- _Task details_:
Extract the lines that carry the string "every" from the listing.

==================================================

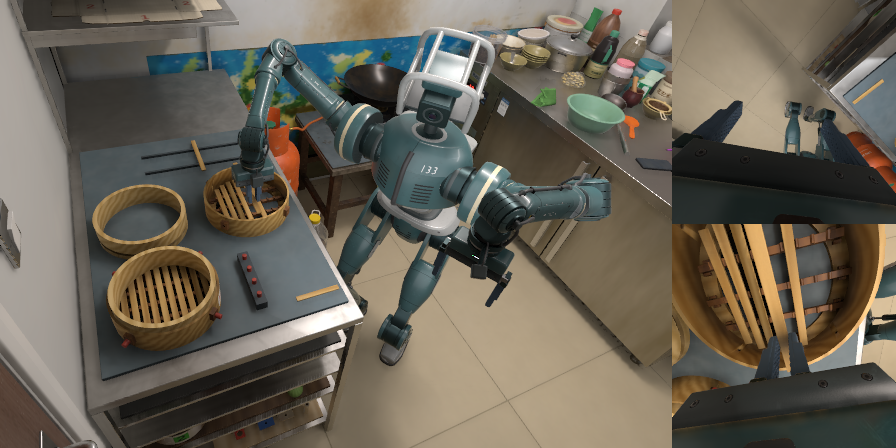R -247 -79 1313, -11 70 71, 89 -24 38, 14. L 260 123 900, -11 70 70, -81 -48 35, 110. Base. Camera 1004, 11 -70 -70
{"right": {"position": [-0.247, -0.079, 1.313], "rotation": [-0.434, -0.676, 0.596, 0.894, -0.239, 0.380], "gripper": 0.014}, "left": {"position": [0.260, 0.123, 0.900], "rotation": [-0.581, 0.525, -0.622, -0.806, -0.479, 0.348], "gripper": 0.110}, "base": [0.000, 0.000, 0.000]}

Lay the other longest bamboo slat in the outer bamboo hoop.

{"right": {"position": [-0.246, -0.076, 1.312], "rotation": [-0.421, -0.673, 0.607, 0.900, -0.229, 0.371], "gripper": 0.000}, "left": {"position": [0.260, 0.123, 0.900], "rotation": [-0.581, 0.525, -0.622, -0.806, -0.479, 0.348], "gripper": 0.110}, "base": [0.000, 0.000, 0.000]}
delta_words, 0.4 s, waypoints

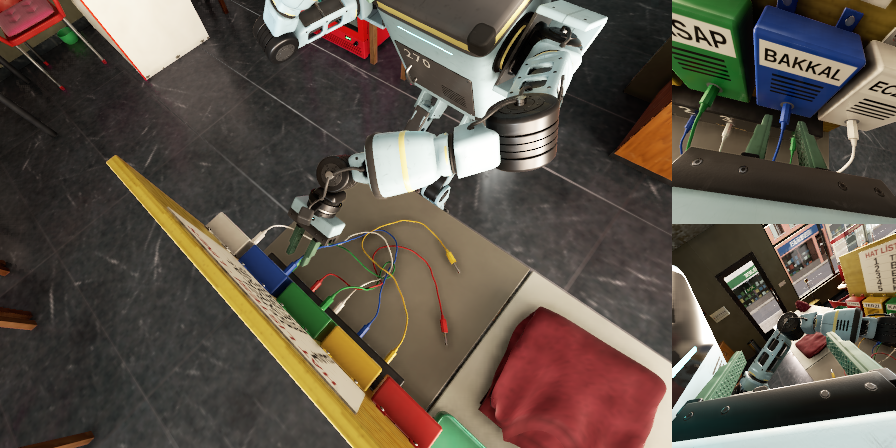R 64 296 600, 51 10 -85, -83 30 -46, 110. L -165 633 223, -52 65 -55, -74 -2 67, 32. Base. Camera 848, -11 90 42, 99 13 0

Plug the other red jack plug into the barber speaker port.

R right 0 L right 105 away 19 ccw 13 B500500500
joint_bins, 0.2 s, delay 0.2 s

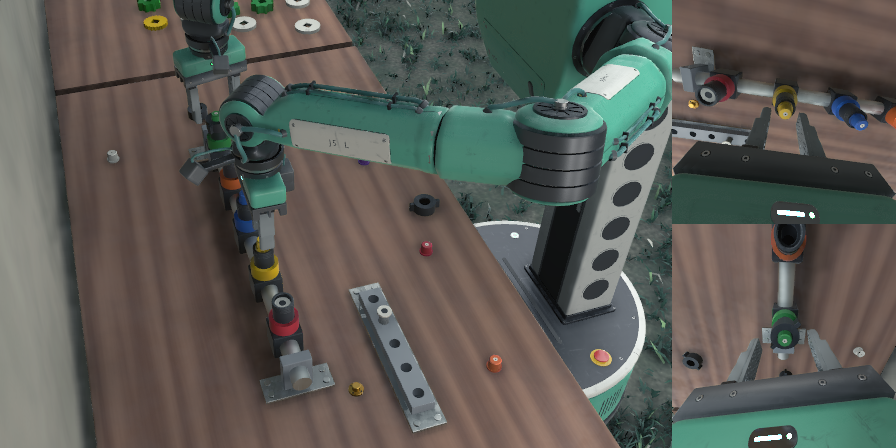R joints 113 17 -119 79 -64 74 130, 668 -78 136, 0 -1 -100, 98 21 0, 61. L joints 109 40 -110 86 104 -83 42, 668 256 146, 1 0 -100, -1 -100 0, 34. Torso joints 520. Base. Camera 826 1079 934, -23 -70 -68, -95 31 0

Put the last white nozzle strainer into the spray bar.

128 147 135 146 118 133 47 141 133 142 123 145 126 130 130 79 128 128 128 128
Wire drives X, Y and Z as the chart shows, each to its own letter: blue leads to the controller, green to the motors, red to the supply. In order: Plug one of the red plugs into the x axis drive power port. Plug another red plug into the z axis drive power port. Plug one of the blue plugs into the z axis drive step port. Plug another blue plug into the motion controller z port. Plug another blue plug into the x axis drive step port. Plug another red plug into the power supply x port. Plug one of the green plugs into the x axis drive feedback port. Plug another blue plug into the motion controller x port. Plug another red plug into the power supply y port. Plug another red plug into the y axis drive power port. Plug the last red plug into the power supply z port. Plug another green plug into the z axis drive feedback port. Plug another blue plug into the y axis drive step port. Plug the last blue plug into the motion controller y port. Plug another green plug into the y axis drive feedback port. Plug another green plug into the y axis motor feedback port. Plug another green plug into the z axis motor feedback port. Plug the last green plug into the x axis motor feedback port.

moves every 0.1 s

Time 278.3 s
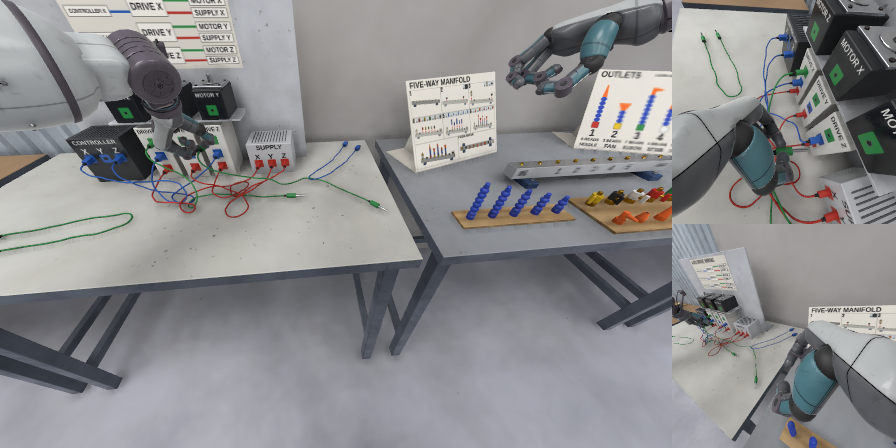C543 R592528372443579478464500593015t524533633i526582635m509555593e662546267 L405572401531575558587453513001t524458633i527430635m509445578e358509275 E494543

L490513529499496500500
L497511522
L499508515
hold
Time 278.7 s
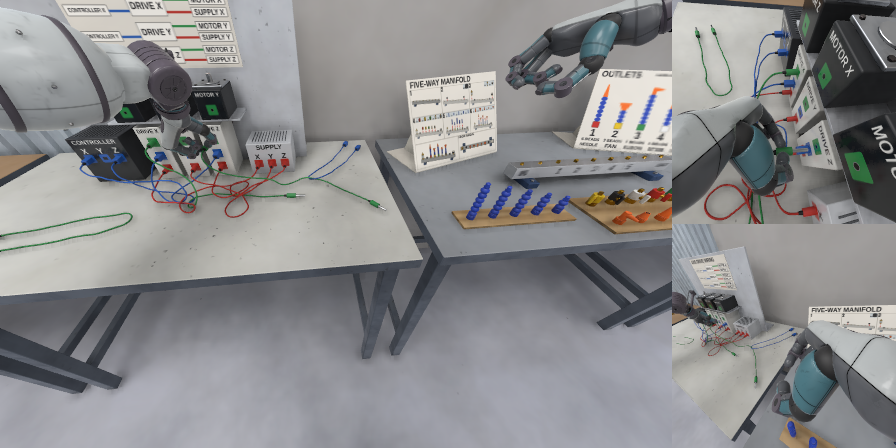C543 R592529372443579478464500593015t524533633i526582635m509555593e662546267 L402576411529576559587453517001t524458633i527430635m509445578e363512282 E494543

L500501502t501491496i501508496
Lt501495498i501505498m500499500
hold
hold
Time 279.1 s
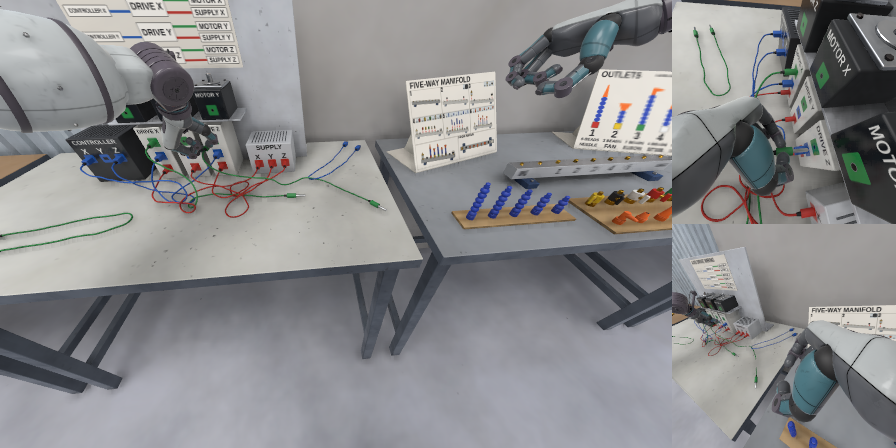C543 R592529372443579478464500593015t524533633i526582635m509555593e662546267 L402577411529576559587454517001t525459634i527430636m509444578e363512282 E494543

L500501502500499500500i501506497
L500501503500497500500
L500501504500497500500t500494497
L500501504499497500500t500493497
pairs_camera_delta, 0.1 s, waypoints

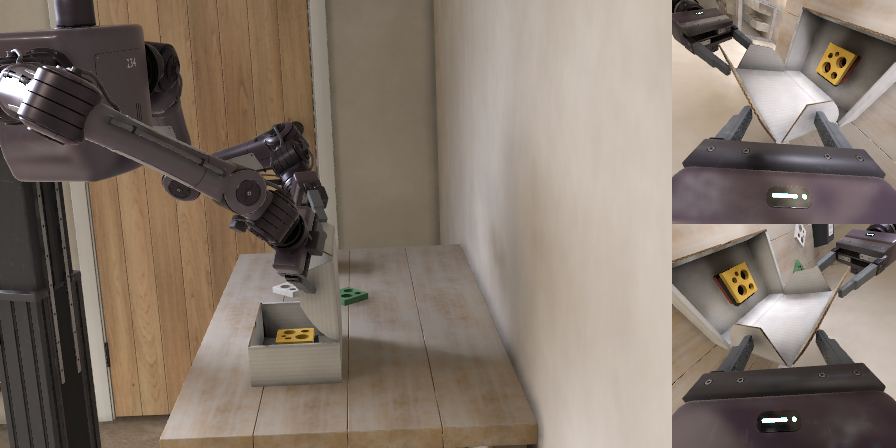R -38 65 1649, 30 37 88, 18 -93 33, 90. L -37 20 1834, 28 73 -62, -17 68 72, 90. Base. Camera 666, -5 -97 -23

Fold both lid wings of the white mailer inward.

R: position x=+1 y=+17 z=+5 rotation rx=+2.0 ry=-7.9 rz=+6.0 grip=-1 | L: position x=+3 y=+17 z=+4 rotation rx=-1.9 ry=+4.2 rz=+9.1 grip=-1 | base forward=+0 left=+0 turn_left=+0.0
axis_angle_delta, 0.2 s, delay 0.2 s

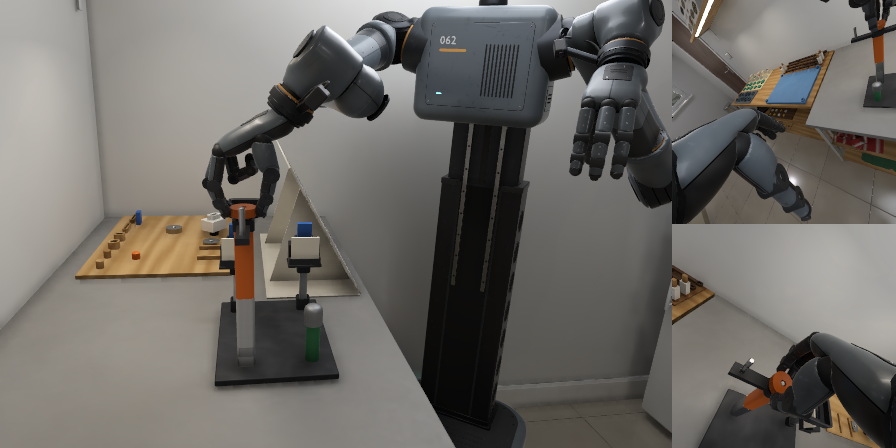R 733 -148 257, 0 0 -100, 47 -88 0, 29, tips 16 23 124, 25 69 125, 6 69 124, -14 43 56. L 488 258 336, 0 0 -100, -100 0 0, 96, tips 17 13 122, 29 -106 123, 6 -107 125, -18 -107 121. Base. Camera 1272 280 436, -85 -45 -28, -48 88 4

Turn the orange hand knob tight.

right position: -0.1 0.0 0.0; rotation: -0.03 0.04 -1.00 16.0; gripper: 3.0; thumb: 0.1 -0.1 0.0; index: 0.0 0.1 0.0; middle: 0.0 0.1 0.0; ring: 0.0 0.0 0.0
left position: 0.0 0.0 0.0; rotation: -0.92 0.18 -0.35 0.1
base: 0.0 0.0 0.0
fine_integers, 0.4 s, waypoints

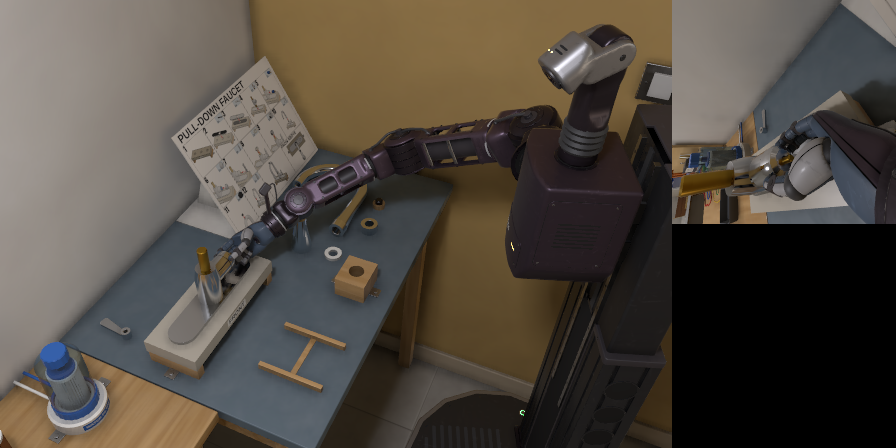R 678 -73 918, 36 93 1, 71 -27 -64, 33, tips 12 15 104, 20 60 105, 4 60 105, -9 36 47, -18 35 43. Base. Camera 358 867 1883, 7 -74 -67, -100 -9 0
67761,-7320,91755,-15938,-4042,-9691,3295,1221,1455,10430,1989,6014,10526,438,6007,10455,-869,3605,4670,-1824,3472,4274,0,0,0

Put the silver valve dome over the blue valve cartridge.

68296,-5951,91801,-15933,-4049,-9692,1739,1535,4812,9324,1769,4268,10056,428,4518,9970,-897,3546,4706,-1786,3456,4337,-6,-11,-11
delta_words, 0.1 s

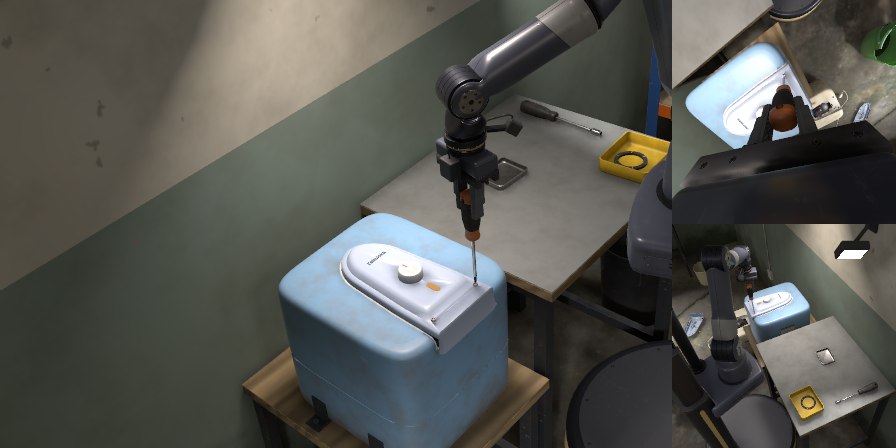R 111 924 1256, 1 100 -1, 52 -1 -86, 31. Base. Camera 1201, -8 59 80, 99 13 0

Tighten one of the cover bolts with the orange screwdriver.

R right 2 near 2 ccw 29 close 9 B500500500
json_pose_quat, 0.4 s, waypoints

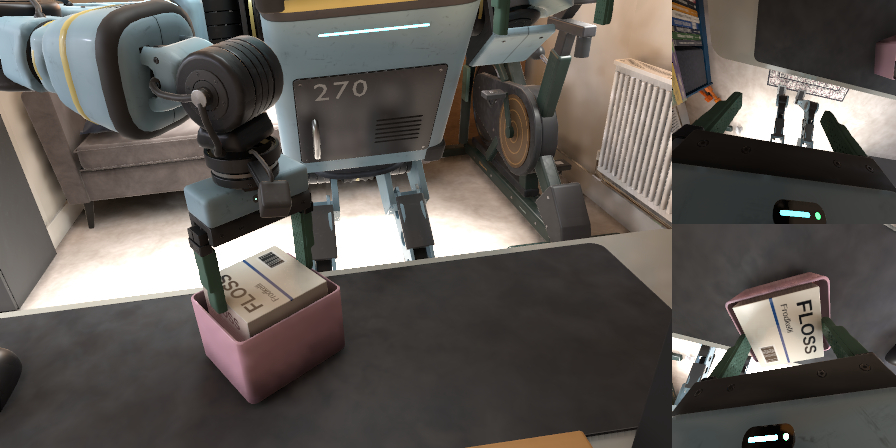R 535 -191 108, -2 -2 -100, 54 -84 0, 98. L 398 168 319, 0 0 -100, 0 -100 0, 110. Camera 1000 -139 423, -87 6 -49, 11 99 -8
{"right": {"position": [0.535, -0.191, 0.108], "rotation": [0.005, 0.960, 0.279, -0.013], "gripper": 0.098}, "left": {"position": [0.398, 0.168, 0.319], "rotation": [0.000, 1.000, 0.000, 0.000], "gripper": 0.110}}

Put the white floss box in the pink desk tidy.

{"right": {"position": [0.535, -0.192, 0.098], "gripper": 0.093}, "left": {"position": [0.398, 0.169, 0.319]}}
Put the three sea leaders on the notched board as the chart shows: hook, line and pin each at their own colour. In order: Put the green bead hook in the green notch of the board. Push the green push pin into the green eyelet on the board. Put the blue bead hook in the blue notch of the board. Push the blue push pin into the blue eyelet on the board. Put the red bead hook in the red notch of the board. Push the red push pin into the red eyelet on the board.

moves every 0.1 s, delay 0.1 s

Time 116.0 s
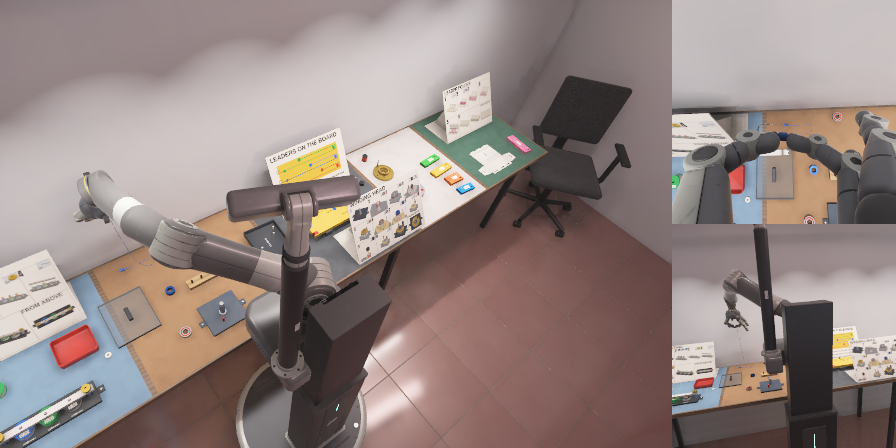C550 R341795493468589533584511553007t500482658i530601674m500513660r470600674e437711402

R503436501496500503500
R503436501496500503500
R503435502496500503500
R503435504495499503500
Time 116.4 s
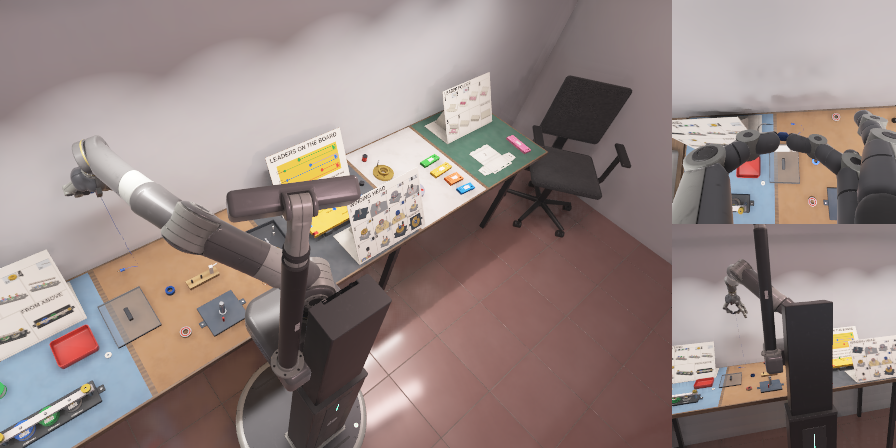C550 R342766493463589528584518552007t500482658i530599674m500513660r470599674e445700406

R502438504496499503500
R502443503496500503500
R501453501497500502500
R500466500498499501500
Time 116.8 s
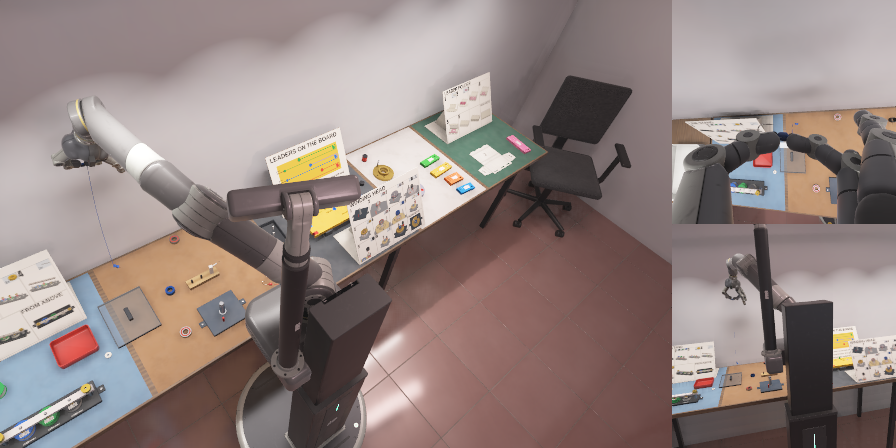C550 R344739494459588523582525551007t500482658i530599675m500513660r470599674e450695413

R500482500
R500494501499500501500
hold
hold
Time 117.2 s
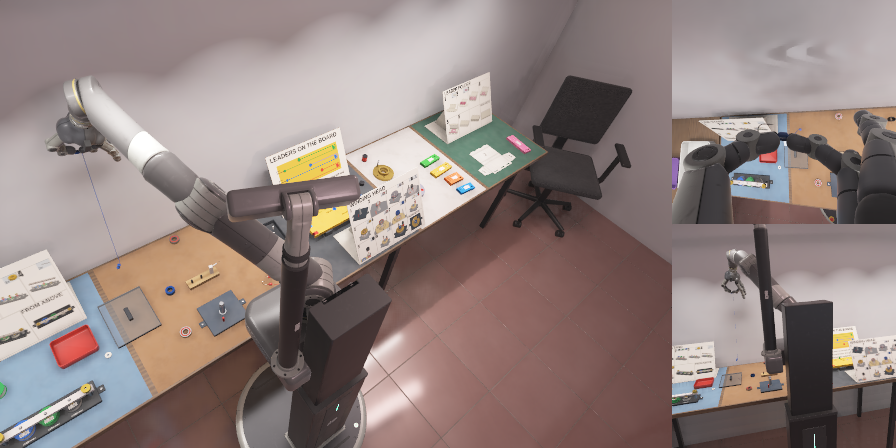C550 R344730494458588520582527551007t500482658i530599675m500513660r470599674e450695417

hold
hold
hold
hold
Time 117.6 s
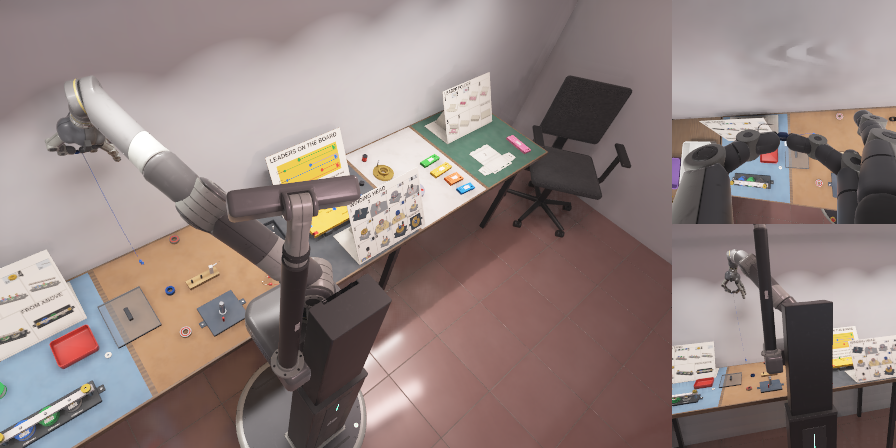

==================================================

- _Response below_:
moves every 0.1 s
moves every 0.1 s, delay 0.1 s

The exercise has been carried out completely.